In a study of cuprizone-induced toxic demyelination in mice, Schregel et al. observed relative decreases in both stiffness and phase angle over time that was partially reversible upon stopping the cuprizone diet (Schregel et al., 2012). By comparing the MRE results with histological samples, they attributed the viscoelasticity alterations to myelination and extracellular matrix remodeling, and particularly highlight that phase angle decrease may be specific to demyelination. In studies of mice with experimental autoimmune encephalomyelitis (EAE), a neuroinflammatory model, Riek, Millward et al. found reduced brain stiffness that correlated with indices of inflammation, but not reduced phase angle (Riek et al., 2012, Millward et al., 2015). This finding was also echoed in a murine stroke model (Freimann et al., 2013). Contrasting these findings with DTI studies of cuprizone mice, which are able to detect demyelination but are confounded by inflammation (Song et al., 2005; Sun et al., 2006; Wang et al., 2011), the results from initial MRE studies suggest that the mechanical contrast may be specific to both axonal and extra-axonal elements of brain tissue microstructure.

Evidence of structure-function relationships

Based on the relationship between tissue mechanics and microstructure, the large softening effects in neurological conditions associated with cognitive impairments, and the age-related decline in tissue viscoelasticity, we expect these properties to exhibit a relationship with cognitive function and behavior. Schwarb et al. recently used MRE to measure hippocampal viscoelasticity in healthy young adult males (age 18–33) and found a strong correlation with memory function (Schwarb et al., 2016). Specifically, hippocampal damping ratio correlated significantly with performance on a spatial reconstruction task of relational memory (Watson et al., 2013; Monti et al., 2015). This was the first observation of any relationship between MRE measures and cognition. Importantly, this relationship was stronger than the relationship between memory and hippocampal volume, thus reinforcing the idea that tissue viscoelasticity is a more direct and more sensitive measure of structural integrity.

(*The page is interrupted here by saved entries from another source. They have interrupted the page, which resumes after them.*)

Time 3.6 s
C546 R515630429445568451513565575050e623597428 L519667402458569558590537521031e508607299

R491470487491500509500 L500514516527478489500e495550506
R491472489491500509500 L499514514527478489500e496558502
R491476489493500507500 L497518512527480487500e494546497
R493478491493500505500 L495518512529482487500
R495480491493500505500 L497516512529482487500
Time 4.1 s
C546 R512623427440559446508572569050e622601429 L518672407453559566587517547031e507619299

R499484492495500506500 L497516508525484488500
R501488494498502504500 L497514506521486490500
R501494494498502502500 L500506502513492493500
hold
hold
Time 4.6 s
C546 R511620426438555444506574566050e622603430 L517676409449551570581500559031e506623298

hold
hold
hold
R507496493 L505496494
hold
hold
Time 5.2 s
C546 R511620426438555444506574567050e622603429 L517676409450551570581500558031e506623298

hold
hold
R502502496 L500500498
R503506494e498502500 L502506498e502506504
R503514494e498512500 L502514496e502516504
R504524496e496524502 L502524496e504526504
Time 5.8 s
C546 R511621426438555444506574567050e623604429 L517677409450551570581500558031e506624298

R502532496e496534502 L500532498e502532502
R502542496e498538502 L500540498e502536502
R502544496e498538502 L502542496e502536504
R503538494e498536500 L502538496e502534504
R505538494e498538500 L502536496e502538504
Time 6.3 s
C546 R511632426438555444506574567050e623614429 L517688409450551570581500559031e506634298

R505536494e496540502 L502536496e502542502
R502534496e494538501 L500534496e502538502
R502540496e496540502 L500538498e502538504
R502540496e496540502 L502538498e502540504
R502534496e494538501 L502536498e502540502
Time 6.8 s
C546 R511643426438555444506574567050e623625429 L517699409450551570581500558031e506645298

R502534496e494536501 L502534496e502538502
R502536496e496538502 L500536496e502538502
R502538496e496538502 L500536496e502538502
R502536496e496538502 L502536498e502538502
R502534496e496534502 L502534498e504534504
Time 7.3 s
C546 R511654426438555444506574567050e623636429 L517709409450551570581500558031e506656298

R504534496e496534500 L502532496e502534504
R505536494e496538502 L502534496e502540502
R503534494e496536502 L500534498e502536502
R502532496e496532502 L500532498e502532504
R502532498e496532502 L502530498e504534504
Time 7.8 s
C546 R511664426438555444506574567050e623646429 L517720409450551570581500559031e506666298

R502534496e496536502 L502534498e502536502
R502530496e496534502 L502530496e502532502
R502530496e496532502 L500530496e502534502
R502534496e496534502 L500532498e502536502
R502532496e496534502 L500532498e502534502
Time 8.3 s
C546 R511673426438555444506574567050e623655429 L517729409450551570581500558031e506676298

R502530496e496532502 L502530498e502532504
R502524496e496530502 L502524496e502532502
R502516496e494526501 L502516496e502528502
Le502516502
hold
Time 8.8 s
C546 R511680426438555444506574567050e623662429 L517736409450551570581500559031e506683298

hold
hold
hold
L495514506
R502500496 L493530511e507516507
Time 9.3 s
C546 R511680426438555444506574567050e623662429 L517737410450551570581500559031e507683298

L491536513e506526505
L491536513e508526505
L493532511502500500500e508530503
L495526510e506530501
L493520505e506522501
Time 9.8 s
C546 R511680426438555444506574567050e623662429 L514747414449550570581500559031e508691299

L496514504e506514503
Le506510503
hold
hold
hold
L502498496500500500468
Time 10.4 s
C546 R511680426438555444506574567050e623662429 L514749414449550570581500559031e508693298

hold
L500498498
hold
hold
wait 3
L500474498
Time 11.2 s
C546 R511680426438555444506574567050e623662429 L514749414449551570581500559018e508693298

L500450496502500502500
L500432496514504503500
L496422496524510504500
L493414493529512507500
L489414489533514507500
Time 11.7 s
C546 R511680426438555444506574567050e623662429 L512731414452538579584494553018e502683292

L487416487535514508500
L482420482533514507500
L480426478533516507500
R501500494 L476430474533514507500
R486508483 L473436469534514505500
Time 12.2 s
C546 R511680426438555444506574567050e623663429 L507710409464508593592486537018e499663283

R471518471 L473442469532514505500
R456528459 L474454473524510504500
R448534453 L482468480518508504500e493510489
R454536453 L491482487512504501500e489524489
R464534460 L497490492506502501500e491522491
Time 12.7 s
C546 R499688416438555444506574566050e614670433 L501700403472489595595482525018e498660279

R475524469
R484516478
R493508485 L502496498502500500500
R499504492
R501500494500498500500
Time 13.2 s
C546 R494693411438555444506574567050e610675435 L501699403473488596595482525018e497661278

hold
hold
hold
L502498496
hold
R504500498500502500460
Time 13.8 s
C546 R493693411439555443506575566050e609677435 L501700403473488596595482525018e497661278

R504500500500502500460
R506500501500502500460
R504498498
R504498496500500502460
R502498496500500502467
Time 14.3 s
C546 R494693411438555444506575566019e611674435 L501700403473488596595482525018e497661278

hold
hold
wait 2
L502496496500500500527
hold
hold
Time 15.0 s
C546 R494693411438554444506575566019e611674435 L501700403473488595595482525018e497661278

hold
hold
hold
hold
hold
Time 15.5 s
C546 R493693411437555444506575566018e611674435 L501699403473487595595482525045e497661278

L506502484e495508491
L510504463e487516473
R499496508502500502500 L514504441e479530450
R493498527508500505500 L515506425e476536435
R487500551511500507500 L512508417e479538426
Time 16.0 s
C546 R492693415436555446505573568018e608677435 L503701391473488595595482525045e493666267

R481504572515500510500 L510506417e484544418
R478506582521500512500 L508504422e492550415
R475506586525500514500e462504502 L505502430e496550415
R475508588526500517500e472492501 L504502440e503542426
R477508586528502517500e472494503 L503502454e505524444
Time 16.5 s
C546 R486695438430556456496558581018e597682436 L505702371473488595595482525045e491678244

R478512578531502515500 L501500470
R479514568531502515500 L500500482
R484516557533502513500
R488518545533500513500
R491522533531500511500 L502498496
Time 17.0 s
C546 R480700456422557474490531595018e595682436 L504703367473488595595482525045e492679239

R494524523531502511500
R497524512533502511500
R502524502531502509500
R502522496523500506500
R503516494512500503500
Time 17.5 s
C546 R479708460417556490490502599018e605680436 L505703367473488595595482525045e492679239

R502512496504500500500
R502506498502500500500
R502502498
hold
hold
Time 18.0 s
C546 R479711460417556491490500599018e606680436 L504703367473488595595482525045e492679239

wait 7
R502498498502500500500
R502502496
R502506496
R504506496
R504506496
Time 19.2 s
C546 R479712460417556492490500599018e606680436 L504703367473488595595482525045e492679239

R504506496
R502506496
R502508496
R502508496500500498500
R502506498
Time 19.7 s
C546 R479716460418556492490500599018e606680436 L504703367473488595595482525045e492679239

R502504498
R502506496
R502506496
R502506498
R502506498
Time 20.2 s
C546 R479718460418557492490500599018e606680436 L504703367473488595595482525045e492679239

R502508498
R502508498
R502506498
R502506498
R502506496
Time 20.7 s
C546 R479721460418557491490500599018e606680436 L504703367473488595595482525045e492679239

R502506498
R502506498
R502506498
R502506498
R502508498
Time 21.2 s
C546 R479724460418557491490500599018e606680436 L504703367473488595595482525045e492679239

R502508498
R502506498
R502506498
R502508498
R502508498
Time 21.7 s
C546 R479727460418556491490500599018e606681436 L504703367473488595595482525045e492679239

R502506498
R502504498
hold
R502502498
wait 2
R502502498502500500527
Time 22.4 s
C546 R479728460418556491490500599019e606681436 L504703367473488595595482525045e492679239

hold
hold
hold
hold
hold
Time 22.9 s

Recent work has replicated this finding in a larger group of both young men and young women (Schwarb et al., 2017). In addition to replicating the viscoelasticity relationship, and lack of volume relationship, this study also found that hippocampal viscoelasticity mediates the relationship between aerobic fitness and memory performance. This is an exciting development, as fitness and exercise are known to improve brain structure and function in older adults and children (Hillman et al., 2008, Stillman et al., 2016), and MRE may provide a sensitive window into the mechanisms of this relationship. This finding was buttressed by a study of an exercise intervention for adults with multiple sclerosis, who exhibited improvements in memory and corresponding changes in hippocampal viscoelasticity, both an increase in stiffness and decrease in damping ratio, with training (Sandroff et al., 2017). Ultimately, this relationship with fitness and exercise points to MRE measures reflecting elements of neurogenesis, which exercise is known to promote (van Praag, 2008), and which has been observed with MRE in mice, albeit only as a transient effect (Klein et al., 2014, Hain et al., 2016). Further research aimed at examining and reconciling these exciting findings is needed.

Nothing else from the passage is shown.